News had come that men were coming to kill him because his tribal group had killed someone from another tribal group. In other words, this clan was seeking retaliation, retribution for the loss of life. It didn’t matter if this man played a part in the killing: he was a representative of the overall clan. So here he stood in my yard, away from his home, surrounded by jungle, and his eyes were darting, watching, waiting. I can feel my own heart rate rise as I write about it now, because as the story unfolded that day, this man, so fearful of death, trying desperately to escape, ran straight into it.
He slept on our front porch that night but called to us around midnight saying that his clan members had secretly come to take him down to the river where his wives and other children were. He never made it home. He was carrying his son on his shoulders while crossing the vine bridge over the river that ran between our territories when he lost his balance and both fell into the rapid, racing river, never to be seen again.
Another afternoon as I sat weary in my living room from a very stressful medical case, I jumped as I heard a woman’s scream. I remember those first years in the tribe, I felt like I was on 24-hour call every day. I jumped up and ran the 10 or so meters to the little round house. Ducking through the doorway, I see this man sitting with his hand on her head. He was mumbling. The mom was screaming at the spirits to leave. A little girl was laying there seizing. I remember the fear in that place. I remember my own fear of not wanting to watch this three-year-old leave this life—this sweet little girl who had strung green beans with me on more than one occasion. I remember holding on to her ankle and praying the same prayer over and over as every seizure came, feeling like I was wrestling over her soul.
Another afternoon as the mist was covering the mountain, I sat with my dear friend. We both stared off toward the high peak that is behind our house. She said, “It isn’t that I fear death; I know that when I die I will be with Yahweh. I just don’t want to be killed by arrows.” Tears streamed down her face. “I just don’t know what to do or where to go.”
Men had blamed her for her husband’s death, and her life was being sought after as a payment for his life.
Fear can be crippling. It can sap us of all of our energy. It can lure us to retreat. It can lurk around every corner of our days. Fear of man’s approval; fear of man’s words; fear of losing something; fear of failure; fear of not measuring up; fear of imperfection; fear the unknown; fear of the undone. And yet, is our fear misplaced?

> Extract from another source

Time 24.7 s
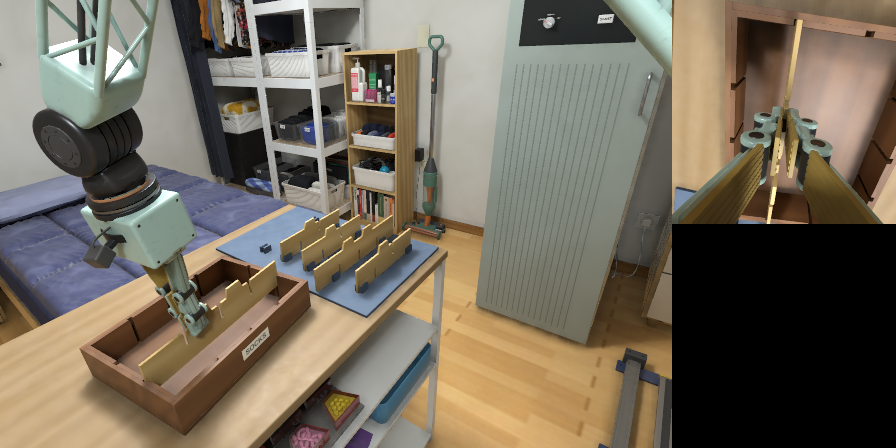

What is it or who is it that we ought to fear? We read over and over again that our Lord and Savior, the God of the Universe, the Ancient of Days, the Author and Finisher of our faith, our Creator who never slumbers is working out every detail of our lives for our good and says to “fear not.” He says, “I have given you everything you need for life and godliness,” “my grace is sufficient,” “I have assigned you your portion and your cup.”
In Matthew 10:26–31, Jesus says,
Therefore do not fear them. For there is nothing covered that will not be revealed, and hidden that will not be known. Whatever I tell you in the dark, speak in the light; and what you hear in the ear, preach on the housetops. And do not fear those who kill the body but cannot kill the soul. But rather fear Him who is able to destroy both soul and body in hell. Are not two sparrows sold for a copper coin? And not one of them falls to the ground apart from your Father’s will. But the very hairs of your head are all numbered. Do not fear therefore; you are of more value than many sparrows.
Since these words are true, we can boldly be obedient to Christ no matter what our future holds. We can take every opportunity we are given to do good works and proclaim his message. Since this is true we can have perfect peace and rest during any circumstance. It makes me want to fear not and work hard to make the best use of the time that the Lord has granted me.